Todo lo que incumbe a esta crónica verídica de una trama organizada por cooperantes humanitarios franceses para transportar a huérfanos africanos hasta parejas adoptivas dispuestas a pagar –bajo la apariencia de una ONG ficticia centrada en la mejora de sistemas educativos– es escrupulosamente realista. Y las preguntas que plantea sobre el altruismo occidental en el tercer mundo son tan pertinentes como la urgencia con la que se cuenta la historia. Empezando por el terco y metomentodo Jacques al que da vida Vincent Lindon, un hombre de principios selectivos, a todos los personajes se les permite tener defectos sin que los cineastas los condenen por ello. Cuando el grupo habla y discute sobre el sentido de su misión, se escucha un ruido honesto y cacofónico en lugar de un conteo de puntos retóricos.

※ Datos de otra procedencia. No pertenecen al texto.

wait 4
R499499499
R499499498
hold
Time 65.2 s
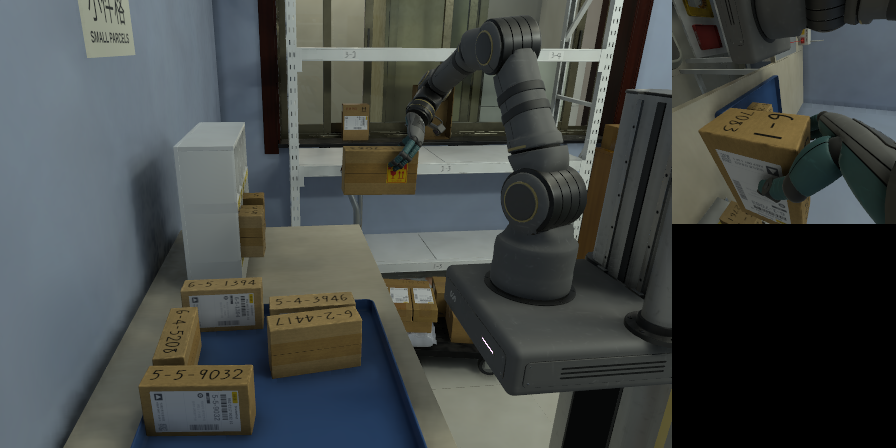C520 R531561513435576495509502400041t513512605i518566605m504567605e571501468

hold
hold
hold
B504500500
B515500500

Por desgracia, ese mismo deseo de presentar todas las caras del problema da como resultado una película tan equilibrada que casi se neutraliza a sí misma dramáticamente –con la subsiguiente dosis de “toques álgidos” que deben tensar el relato–. A ratos, el director Joaquim Lafosse recurre al lenguaje visual y aural de los thrillers (veloces cortes de montaje y aporreo percusivo) para dar forma a una película que lidia principalmente con luchas interiores. Mientras, la mejor idea del guión –la inclusión de una periodista (Valérie Donzelli) que se ve implicada en la trama mientras intenta protegerse con su cámara de video– no se exprime lo suficiente como para otorgar al film un forma persuasivamente autoreflexiva. A la postre, la película es absorbida por los mismos mecanismos de película-de-suspense que guiaban Argo de Ben Affleck, incluida una escena climática de persecución. Y mientras que todo es llevado a cabo de forma convincente y sin obvios clichés, la impresión final es la de un film que evita las malas elecciones sin ofrecer nada sustancial a cambio.